4-26-06: Trees Lounge. *6+* (1996, Sund/T, n.) As an actor, Steve Buscemi always infuses his characters with authenticity, humor, and pathos, and here he does the same as writer and director as well, in an apparently autobiographical story of life in a working-class dead-end town on Long Island, centered on the nondescript concrete-block bar of the title. He gathers a lot of friends and familiar (or not-so, or soon-to-be) faces to people the little community he depicts, from Chloe Sevigny to Samuel L Jackson. There’s no story as such, just a series of incidents that gradually fill in a group portrait. Nothing is underlined, but a picture emerges nonetheless. If you liked the book, The Tender Bar by J.R. Moehringer, you would like this film -- or vice versa. Both setting and sensibility are similar.

4-28-06: Harold and Kumar Go to White Castle. *6+* (2004, dvd, n.) Frankly I’ve been a bit wearied by my steady diet of good-for-you critical favorites, and craved a bit of junk food. As such, this was quite a tasty combo of gross-out humor and stoner comedy, with a special sauce of multiculty flavors. Danny Leiner is crude but effective in his direction of the appealing Korean-India duo of John Cho and Kal Penn, entry level financial analyst and reluctant med school applicant respectively, hardcore tokers both. An attack of the munchies sends them on a nightlong quest through the wilds of New Jersey. Of its kind, this buddy pic is about as good as it gets. (MC-63.)

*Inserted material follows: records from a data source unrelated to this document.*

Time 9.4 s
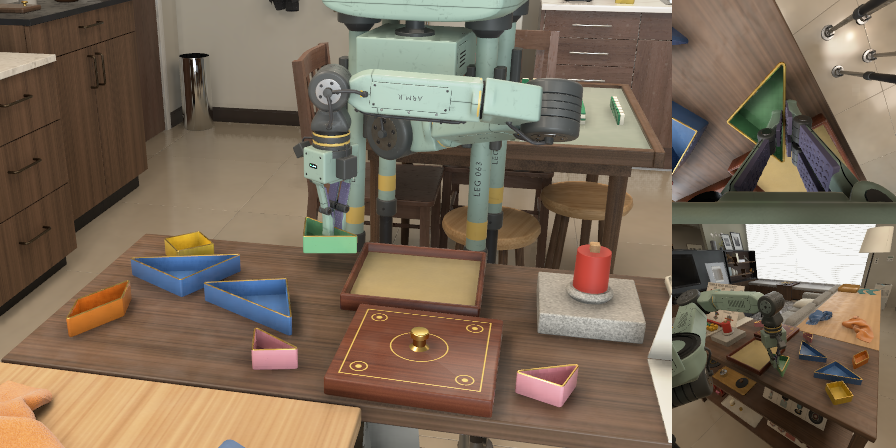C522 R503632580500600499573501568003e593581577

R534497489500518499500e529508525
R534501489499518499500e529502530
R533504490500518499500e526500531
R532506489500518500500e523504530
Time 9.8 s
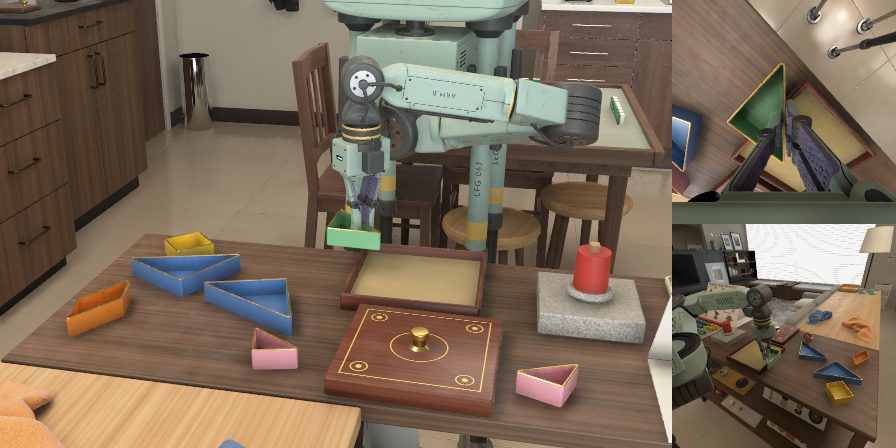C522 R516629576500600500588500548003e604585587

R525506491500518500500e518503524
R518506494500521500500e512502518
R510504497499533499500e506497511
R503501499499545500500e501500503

Working that same vein, I took a look at the first disk of the only season of Undeclared, Judd Apatow’s follow up to the similarly beloved-but-cancelled TV series, Freaks & Geeks. I’ll definitely watch the rest. Though it is a half-hour sitcom rather than the latter’s hourlong multi-layered dramedy, it does advance a similar group of characters (and actors) from high school to the first year of college. This is shameless TV you can enjoy without shame.

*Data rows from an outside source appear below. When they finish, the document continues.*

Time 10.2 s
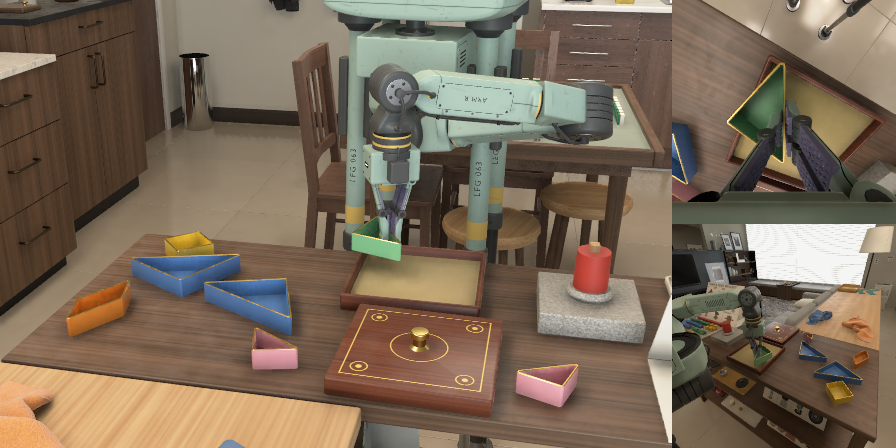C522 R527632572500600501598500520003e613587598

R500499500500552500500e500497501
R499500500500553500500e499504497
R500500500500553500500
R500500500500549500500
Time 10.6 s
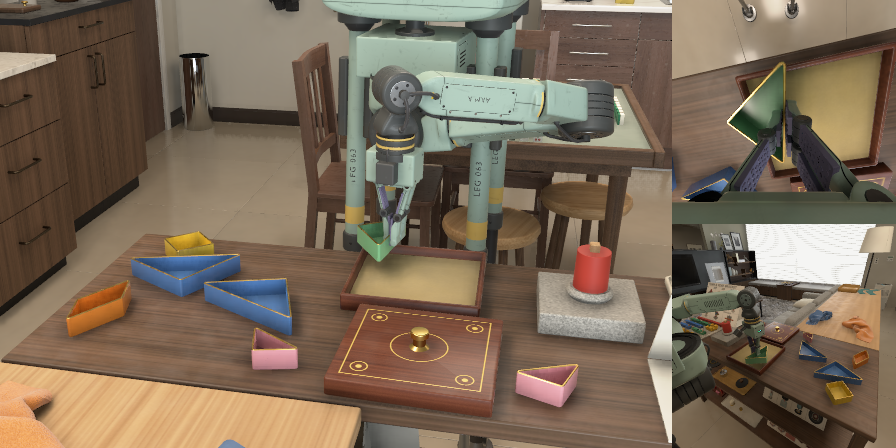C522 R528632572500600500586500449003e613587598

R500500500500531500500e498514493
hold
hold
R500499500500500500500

While on the subject of highly watchable TV, let me give a big thumbs up to three HBO series I am currently enjoying immensely: the current seasons of The Sopranos and Big Love, and catching up with the second season of Deadwood, in anticipation of the third coming soon. With these and Bleak House and The Best of Youth, my favorite viewing these days is long-form, novelistic series.

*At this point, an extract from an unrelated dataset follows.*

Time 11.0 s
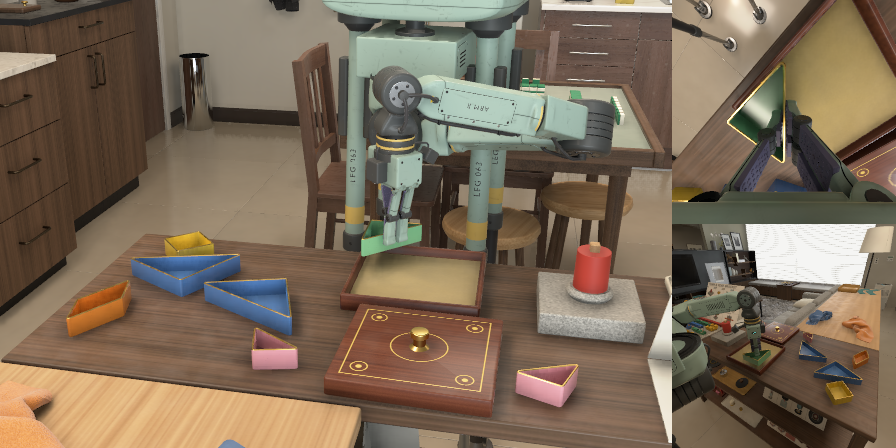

4-29-06: Cafe Lumiere. *6* (2004, dvd, n.) Taiwanese director Hou Hsiao-Hsien offers this as a centenary tribute to Japanese director Yasijuro Ozu. There are recognizable elements of Ozu in this story of a young woman (played in low-key naturalistic style by Japanese pop idol Yo Hitoto) separating from her parents; maintaining distance from her closest friend, a bookseller with a passion for trains and a knowledge of Maurice Sendak; and refusing even to consider marrying the unseen boy in Taiwan who has gotten her pregnant. There are many transfixing shots of Tokyo trains, but it’s the interior shots that seem to refuse intimacy, that keep us fixed for prolonged periods at an awkward angle, unable to get close to the characters or even see their faces. There’s a slow tempo one has to adjust to in Ozu, but there’s also a directness, which is frustratingly absent in this film. It took me three tries to make it through.

Thursday, April 06, 2006

Dearest Reader

Perhaps you don’t exist. To judge by the response to my Tinkerbelle plea, no one reads this blog (or almost no one.) And if no one is reading it, I have to ask myself if there is any sense to my writing it.

Let me be less metaphoric -- I will resume Cinema Salon (and endeavor to enhance the service) when some number of people (at first I thought twenty, but the gratification of getting just one response makes me sure I could live with less) have identified themselves as readers by sending an email to: ssatullo@clarkart.edu. One word of confirmation (e.g. “Yes.”) is all that’s required, though comments and suggestions would be most welcome. Think of it as signing up for a free subscription to a film reviewing service. Rest assured that you won’t be signing up for more spam.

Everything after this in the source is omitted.